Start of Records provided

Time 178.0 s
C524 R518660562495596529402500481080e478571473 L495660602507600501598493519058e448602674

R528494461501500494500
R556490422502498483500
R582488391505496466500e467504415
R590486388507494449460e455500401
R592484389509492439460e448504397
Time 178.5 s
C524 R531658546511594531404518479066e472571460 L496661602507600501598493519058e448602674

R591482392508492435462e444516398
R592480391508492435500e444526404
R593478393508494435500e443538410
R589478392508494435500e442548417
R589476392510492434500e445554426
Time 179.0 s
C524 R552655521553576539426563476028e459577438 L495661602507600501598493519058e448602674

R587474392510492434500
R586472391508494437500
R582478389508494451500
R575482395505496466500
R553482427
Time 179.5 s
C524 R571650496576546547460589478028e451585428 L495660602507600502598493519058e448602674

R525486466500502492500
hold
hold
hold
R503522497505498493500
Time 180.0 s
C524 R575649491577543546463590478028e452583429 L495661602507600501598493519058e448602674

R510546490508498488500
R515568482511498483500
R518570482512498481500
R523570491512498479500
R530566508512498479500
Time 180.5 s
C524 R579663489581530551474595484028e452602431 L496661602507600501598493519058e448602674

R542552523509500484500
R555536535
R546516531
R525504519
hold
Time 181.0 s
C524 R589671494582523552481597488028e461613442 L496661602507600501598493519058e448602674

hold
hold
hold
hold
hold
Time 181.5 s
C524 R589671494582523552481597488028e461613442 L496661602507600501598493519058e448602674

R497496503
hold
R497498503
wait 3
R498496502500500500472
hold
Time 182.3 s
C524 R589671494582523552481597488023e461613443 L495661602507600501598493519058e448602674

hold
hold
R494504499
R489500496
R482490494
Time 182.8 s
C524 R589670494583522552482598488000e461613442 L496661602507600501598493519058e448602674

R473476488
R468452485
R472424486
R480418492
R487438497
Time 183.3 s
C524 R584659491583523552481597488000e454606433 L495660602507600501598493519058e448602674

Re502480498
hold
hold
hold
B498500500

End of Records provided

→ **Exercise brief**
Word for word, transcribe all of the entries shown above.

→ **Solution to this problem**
Time 178.0 s
C524 R518660562495596529402500481080e478571473 L495660602507600501598493519058e448602674

R528494461501500494500
R556490422502498483500
R582488391505496466500e467504415
R590486388507494449460e455500401
R592484389509492439460e448504397
Time 178.5 s
C524 R531658546511594531404518479066e472571460 L496661602507600501598493519058e448602674

R591482392508492435462e444516398
R592480391508492435500e444526404
R593478393508494435500e443538410
R589478392508494435500e442548417
R589476392510492434500e445554426
Time 179.0 s
C524 R552655521553576539426563476028e459577438 L495661602507600501598493519058e448602674

R587474392510492434500
R586472391508494437500
R582478389508494451500
R575482395505496466500
R553482427
Time 179.5 s
C524 R571650496576546547460589478028e451585428 L495660602507600502598493519058e448602674

R525486466500502492500
hold
hold
hold
R503522497505498493500
Time 180.0 s
C524 R575649491577543546463590478028e452583429 L495661602507600501598493519058e448602674

R510546490508498488500
R515568482511498483500
R518570482512498481500
R523570491512498479500
R530566508512498479500
Time 180.5 s
C524 R579663489581530551474595484028e452602431 L496661602507600501598493519058e448602674

R542552523509500484500
R555536535
R546516531
R525504519
hold
Time 181.0 s
C524 R589671494582523552481597488028e461613442 L496661602507600501598493519058e448602674

hold
hold
hold
hold
hold
Time 181.5 s
C524 R589671494582523552481597488028e461613442 L496661602507600501598493519058e448602674

R497496503
hold
R497498503
wait 3
R498496502500500500472
hold
Time 182.3 s
C524 R589671494582523552481597488023e461613443 L495661602507600501598493519058e448602674

hold
hold
R494504499
R489500496
R482490494
Time 182.8 s
C524 R589670494583522552482598488000e461613442 L496661602507600501598493519058e448602674

R473476488
R468452485
R472424486
R480418492
R487438497
Time 183.3 s
C524 R584659491583523552481597488000e454606433 L495660602507600501598493519058e448602674

Re502480498
hold
hold
hold
B498500500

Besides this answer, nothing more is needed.